Programmatic native: Tragedy of the commons?
The article discusses the rise of programmatic native advertising, highlighting its technical feasibility and benefits such as ease of buying and scalability, but warns that widespread adoption by brand-name publishers risks commoditizing high-CPM native ad inventory, potentially lowering prices and harming sellers in a market flooded with supply, thus likening it to a "tragedy of the commons" scenario.
An emerging new trend in native advertising combines the value of native with the easy placement of programmatic. But who is this favorable for?
Programmatic native is already technically possible. Companies like Xaxis are placing native programmatically inside Disqus’s communities. There are startups in Silicon Valley, such as AdsNative, and recently, TripleLift and PubMatic have announced their own plans to pursue programmatic native. However, the real question is not technical capability, but whether any brand name publisher should want to offer programmatic native.
It is the right idea to create the convenience of buying programmatically with native. There are concrete benefits: this will lower the friction of buying a desirable media format with very attractive response rates and will allow native to move from a niche business to a scale model. Additionally, companies like OpenX correctly point out that publishers can retain significant control over what gets sold.
However, the world is awash in ad inventory, and programmatic native will only continue this trend. This has been beneficial for middlemen and buyers who seek scale and demographic targeting at the lowest possible price. But is programmatic native good for ad sellers?
B2B and consumer brand name media companies with established audiences and limited inventory need to be wary about commoditizing what, today, is high CPM advertising. There is a herding effect coming to native advertising. What was once the purview of BuzzFeed and a small cast of players is going completely mainstream. At MediaRadar, it is observed that almost half of the largest 10,000 national advertisers have already sampled native. The ANA also reported that two-thirds of their 640 members polled will place native in 2015. Like all markets subject to supply and demand, this will lower prices.
While programmatic is valuable, knowingly commoditizing your own ad sales business can be risky. Like Garrett Hardin’s “Tragedy of the Commons,” publishers, each acting in their own best interest to automate native advertising, may in fact reduce their share of the pie and create downward pressure on price. What was once novel will no longer be.

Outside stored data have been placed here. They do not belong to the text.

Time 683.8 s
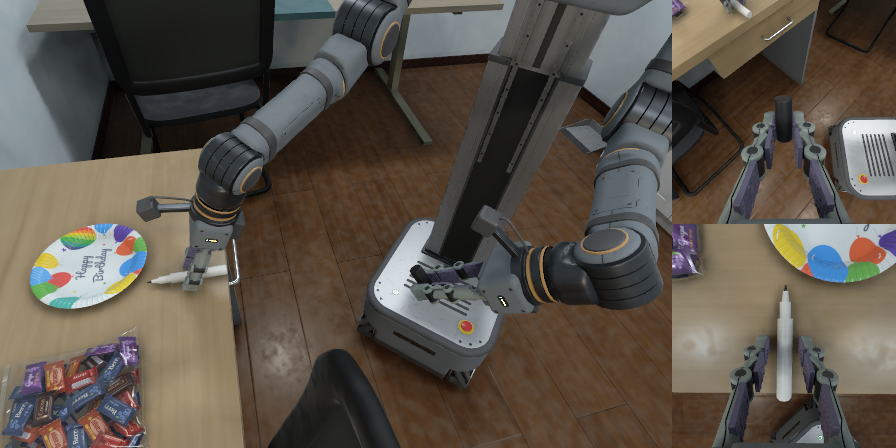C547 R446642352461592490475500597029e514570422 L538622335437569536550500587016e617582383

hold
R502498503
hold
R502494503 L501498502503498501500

Tim Armstrong of AOL follows a balanced “barbell strategy” when it comes to programmatic, and this approach is recommended. Publishers should have high-end, high-touch CPM units in addition to programmatic options for ad buyers. This way, both kinds of buyers are serviced. However, native advertising is quickly moving from one side of the barbell to the other, and publishers will soon need to find another solution that is unique.